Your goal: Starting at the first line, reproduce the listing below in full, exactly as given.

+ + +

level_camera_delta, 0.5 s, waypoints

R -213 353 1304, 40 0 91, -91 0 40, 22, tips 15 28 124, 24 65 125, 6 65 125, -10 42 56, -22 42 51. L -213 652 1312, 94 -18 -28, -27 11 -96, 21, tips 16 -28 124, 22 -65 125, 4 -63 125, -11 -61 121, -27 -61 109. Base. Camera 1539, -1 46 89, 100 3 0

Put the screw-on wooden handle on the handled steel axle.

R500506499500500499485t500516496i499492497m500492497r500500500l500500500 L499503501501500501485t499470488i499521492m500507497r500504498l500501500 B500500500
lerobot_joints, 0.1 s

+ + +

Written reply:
level_camera_delta, 0.5 s, waypoints

R -213 353 1304, 40 0 91, -91 0 40, 22, tips 15 28 124, 24 65 125, 6 65 125, -10 42 56, -22 42 51. L -213 652 1312, 94 -18 -28, -27 11 -96, 21, tips 16 -28 124, 22 -65 125, 4 -63 125, -11 -61 121, -27 -61 109. Base. Camera 1539, -1 46 89, 100 3 0

Put the screw-on wooden handle on the handled steel axle.

R500506499500500499485t500516496i499492497m500492497r500500500l500500500 L499503501501500501485t499470488i499521492m500507497r500504498l500501500 B500500500
lerobot_joints, 0.1 s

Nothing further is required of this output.